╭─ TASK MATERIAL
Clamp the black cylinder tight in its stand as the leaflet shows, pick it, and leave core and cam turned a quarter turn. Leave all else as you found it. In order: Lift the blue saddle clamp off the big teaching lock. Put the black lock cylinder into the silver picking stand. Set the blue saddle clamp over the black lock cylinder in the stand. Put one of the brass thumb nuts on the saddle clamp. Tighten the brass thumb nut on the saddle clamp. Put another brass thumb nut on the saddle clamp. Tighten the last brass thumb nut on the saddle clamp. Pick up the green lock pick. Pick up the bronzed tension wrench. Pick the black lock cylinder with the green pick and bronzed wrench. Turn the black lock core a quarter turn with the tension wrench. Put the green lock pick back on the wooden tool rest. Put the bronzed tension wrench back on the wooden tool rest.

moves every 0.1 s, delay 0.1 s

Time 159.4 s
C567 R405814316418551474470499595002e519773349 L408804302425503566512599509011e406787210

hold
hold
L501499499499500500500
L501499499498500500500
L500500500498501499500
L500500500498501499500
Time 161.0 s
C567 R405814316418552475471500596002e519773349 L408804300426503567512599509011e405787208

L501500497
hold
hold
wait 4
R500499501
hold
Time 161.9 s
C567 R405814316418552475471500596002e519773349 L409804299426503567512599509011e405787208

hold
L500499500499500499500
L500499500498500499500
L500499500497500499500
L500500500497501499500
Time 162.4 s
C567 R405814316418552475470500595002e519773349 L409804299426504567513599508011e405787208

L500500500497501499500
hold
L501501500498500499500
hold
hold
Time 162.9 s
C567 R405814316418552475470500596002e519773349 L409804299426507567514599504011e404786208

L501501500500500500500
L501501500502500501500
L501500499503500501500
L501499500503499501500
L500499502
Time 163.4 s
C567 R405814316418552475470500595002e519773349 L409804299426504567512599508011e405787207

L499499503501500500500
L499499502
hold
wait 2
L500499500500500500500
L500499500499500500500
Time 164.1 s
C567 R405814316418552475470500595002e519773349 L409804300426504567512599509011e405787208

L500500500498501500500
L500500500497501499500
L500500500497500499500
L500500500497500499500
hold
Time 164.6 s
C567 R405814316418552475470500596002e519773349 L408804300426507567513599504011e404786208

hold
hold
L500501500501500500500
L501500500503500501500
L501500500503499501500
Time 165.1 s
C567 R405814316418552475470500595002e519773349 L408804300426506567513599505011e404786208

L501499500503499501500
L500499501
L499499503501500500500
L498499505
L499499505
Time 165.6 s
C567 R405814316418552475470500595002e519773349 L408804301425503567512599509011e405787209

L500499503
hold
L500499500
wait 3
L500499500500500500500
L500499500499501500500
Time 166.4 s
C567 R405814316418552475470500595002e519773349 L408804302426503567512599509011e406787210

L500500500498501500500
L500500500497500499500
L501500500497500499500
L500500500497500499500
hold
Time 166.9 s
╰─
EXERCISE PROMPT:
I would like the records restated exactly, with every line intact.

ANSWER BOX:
Clamp the black cylinder tight in its stand as the leaflet shows, pick it, and leave core and cam turned a quarter turn. Leave all else as you found it. In order: Lift the blue saddle clamp off the big teaching lock. Put the black lock cylinder into the silver picking stand. Set the blue saddle clamp over the black lock cylinder in the stand. Put one of the brass thumb nuts on the saddle clamp. Tighten the brass thumb nut on the saddle clamp. Put another brass thumb nut on the saddle clamp. Tighten the last brass thumb nut on the saddle clamp. Pick up the green lock pick. Pick up the bronzed tension wrench. Pick the black lock cylinder with the green pick and bronzed wrench. Turn the black lock core a quarter turn with the tension wrench. Put the green lock pick back on the wooden tool rest. Put the bronzed tension wrench back on the wooden tool rest.

moves every 0.1 s, delay 0.1 s

Time 159.4 s
C567 R405814316418551474470499595002e519773349 L408804302425503566512599509011e406787210

hold
hold
L501499499499500500500
L501499499498500500500
L500500500498501499500
L500500500498501499500
Time 161.0 s
C567 R405814316418552475471500596002e519773349 L408804300426503567512599509011e405787208

L501500497
hold
hold
wait 4
R500499501
hold
Time 161.9 s
C567 R405814316418552475471500596002e519773349 L409804299426503567512599509011e405787208

hold
L500499500499500499500
L500499500498500499500
L500499500497500499500
L500500500497501499500
Time 162.4 s
C567 R405814316418552475470500595002e519773349 L409804299426504567513599508011e405787208

L500500500497501499500
hold
L501501500498500499500
hold
hold
Time 162.9 s
C567 R405814316418552475470500596002e519773349 L409804299426507567514599504011e404786208

L501501500500500500500
L501501500502500501500
L501500499503500501500
L501499500503499501500
L500499502
Time 163.4 s
C567 R405814316418552475470500595002e519773349 L409804299426504567512599508011e405787207

L499499503501500500500
L499499502
hold
wait 2
L500499500500500500500
L500499500499500500500
Time 164.1 s
C567 R405814316418552475470500595002e519773349 L409804300426504567512599509011e405787208

L500500500498501500500
L500500500497501499500
L500500500497500499500
L500500500497500499500
hold
Time 164.6 s
C567 R405814316418552475470500596002e519773349 L408804300426507567513599504011e404786208

hold
hold
L500501500501500500500
L501500500503500501500
L501500500503499501500
Time 165.1 s
C567 R405814316418552475470500595002e519773349 L408804300426506567513599505011e404786208

L501499500503499501500
L500499501
L499499503501500500500
L498499505
L499499505
Time 165.6 s
C567 R405814316418552475470500595002e519773349 L408804301425503567512599509011e405787209

L500499503
hold
L500499500
wait 3
L500499500500500500500
L500499500499501500500
Time 166.4 s
C567 R405814316418552475470500595002e519773349 L408804302426503567512599509011e406787210

L500500500498501500500
L500500500497500499500
L501500500497500499500
L500500500497500499500
hold
Time 166.9 s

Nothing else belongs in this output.